U.S. Stocks Enter June Near Record Highs After Strongest May in Years

CNBC reported Sunday that U.S. stock futures were little changed in overnight trading as Wall Street prepared to open June just shy of all-time highs. Dow futures dipped modestly by around 30 points. S&P 500 and Nasdaq 100 futures both traded flat.

A Standout Month for Equities

May delivered one of the strongest monthly performances in recent memory for U.S. equity markets. The tech-heavy Nasdaq Composite surged more than 8% over the month. The S&P 500 added approximately 5%, while the Dow Jones Industrial Average climbed nearly 3%. The S&P 500 also extended its winning run to nine consecutive weeks, a streak not matched since late 2023. Friday’s session alone produced fresh intraday and closing record highs for the benchmark index.

Iran Ceasefire Lifts Sentiment

Geopolitics provided a significant tailwind heading into the weekend. The U.S. and Iran agreed to a 60-day memorandum of understanding extending their ceasefire, which helped push equities to fresh peaks on Friday. President Donald Trump indicated he would assess the situation further and insisted Iran must permanently renounce nuclear weapons ambitions. He also called for the Strait of Hormuz to reopen without delay. Adam Crisafulli, founder of Vital Knowledge, wrote in a note that Trump appears to be seeking an exit path rather than escalation, and that markets are largely pricing in a sustained halt to hostilities. He cautioned, however, that a formal announcement could spark a brief “sell the news” reaction in the S&P 500. Oil prices rebounded slightly on Sunday after retreating Friday. West Texas Intermediate crude rose roughly 1.8% to $88.83 a barrel, while Brent crude added about 1.5% to $92.52. Still, WTI posted its sharpest monthly decline since April 2025, shedding nearly 17% through May.

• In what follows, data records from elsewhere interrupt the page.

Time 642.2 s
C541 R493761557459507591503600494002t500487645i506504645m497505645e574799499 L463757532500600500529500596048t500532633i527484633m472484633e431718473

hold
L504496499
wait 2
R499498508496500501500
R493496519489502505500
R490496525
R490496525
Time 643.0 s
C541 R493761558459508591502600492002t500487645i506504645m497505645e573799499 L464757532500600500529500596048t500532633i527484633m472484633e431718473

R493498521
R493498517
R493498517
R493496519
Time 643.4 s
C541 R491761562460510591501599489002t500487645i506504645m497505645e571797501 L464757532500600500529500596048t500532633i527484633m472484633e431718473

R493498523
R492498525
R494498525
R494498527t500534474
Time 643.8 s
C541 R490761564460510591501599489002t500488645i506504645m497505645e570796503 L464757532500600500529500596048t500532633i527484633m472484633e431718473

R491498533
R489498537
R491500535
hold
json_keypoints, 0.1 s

Earnings Season Delivering Upside Surprises

Corporate earnings have provided another layer of support for the rally. Roughly 85% of S&P 500 companies that have reported first-quarter results topped analyst expectations, according to FactSet data cited by CNBC. That figure sits well above the five-year average beat rate of 78%. Companies have exceeded profit forecasts by an aggregate 16.7%, more than double the historical average surprise of around 7%. The robust earnings backdrop has helped offset persistent concerns over slowing economic growth and ongoing geopolitical uncertainty.

Jobs Report Now the Main Event

Investor focus this week shifts to Friday’s nonfarm payrolls report. The monthly jobs data will be closely scrutinized for clues about the health of the labor market and the likely path of Federal Reserve monetary policy. The S&P 500 has now risen more than 10% since the Iran conflict began in February, underscoring how decisively sentiment has swung in recent months.